Berdasarkan survei tahun 2023 tahap I Asosiasi Penyelenggara Jasa Internet Indonesia (APJII) tingkat penetrasi internet sudah mencapai 78,19% atau setara dengan jumlah pengguna 215,62 juta. Nilai ini naik dari tahun sebelumnya di 77,02% atau setara 210,02 juta pengguna internet.
Masyarakat Indonesia juga masih mengandalkan paket data mobile untuk mengakses internet, sekitar 77,3%. Sedangkan pada urutan kedua 20,76% koneksi internet menggunakan jaringan wifi di rumah.
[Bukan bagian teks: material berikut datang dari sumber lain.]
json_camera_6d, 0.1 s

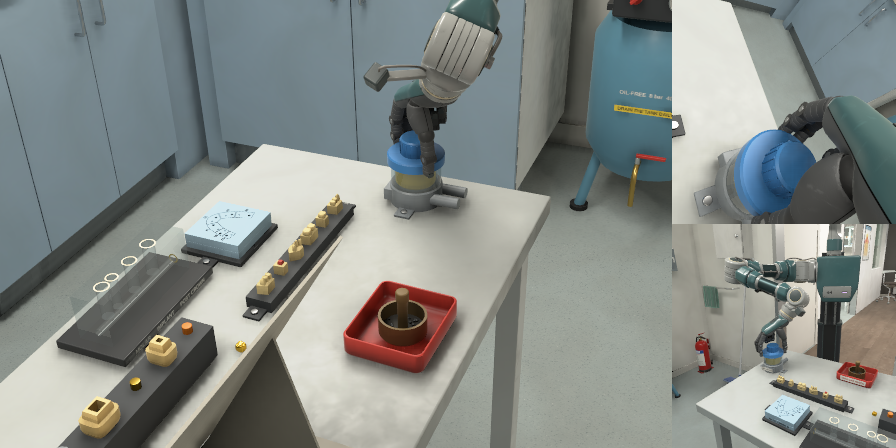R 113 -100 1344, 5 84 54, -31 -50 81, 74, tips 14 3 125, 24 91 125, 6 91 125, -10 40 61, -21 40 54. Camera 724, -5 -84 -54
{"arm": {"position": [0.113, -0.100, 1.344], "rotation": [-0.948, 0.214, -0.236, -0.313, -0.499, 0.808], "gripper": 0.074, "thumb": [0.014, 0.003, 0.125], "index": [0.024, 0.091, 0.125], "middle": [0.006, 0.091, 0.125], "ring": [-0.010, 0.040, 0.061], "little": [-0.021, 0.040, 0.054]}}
Sisanya tersebar pemakaian wifi kantor, sekolah, dst (0,98%), dan wifi pada ruang publik 0,52%.
Koneksi internet juga mayoritas masih menggunakan metode pembelian voucher kuota (prabayar) sekitar 92,18% dengan periode langganan didominasi sistem bulanan, seperti terakam dalam survei APJII.
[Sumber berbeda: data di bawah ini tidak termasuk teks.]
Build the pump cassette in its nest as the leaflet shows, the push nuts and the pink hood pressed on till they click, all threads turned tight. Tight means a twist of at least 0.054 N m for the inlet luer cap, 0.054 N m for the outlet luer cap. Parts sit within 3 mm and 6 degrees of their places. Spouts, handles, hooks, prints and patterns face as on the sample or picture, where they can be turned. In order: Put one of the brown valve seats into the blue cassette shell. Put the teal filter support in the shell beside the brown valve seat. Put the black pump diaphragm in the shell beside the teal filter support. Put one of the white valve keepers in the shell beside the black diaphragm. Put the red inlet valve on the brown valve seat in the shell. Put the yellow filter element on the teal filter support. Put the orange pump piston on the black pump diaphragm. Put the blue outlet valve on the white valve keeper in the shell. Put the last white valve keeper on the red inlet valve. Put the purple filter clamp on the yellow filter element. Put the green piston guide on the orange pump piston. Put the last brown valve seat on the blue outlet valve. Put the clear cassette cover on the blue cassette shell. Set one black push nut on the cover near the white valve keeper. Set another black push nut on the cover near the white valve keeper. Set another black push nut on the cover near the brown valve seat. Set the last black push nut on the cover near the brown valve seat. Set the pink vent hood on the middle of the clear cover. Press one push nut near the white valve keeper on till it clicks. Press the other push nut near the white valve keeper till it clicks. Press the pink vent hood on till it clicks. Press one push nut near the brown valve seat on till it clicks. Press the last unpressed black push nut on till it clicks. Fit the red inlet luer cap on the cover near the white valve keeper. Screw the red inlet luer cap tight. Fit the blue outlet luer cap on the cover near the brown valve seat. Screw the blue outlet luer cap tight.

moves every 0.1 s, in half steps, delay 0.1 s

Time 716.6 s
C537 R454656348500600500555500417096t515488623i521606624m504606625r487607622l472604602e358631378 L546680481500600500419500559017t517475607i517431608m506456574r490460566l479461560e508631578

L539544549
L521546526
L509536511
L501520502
Asosiasi Penyelenggara Jaringan Telekomunikasi (Apjatel) dalam laporan sebelumnya menjelaskan internet cepat merupakan solusi dalam percepatan pemerataan jaringan. Ujungnya membuat koneksi internet dapat diandalkan.
Apjatel meyakini saat Indonesia ingin mewujudkan transformasi digital perlu ada regulasi yang komprehensif guna mendukung visi tersebut, termasuk terus membangun infrastruktur secara merata hingga pelosok.
Akar masalah lambatnya internet Indonesia sebelumnya telah disampaikan oleh Budi Arie, seperti tarif layanan yang terus turun. Data tarif efektif Mobile Broadband Direktorat Telekomunikasi Ditjen Penyelenggaraan Pos dan Informatika menunjukkan bahwa rata-rata tingkat penurunan setiap tahun selama periode 2017-2023 sebesar 17,72%.
Pada bagian lain biaya layanan menyedot 70%-106% raihan pendapatan pelaku usaha. “Sehingga kecil peluang bagi operator seluler untuk menurunkan lagi tarif mobile broadband seperti periode-sebelumnya. Penerapan tarif ke depan perlu mempertimbangkan capital expenditure untuk penggelaran 5G yang besarnya beberapa kali lipat dari Capex 4G,” terang Budi Arie.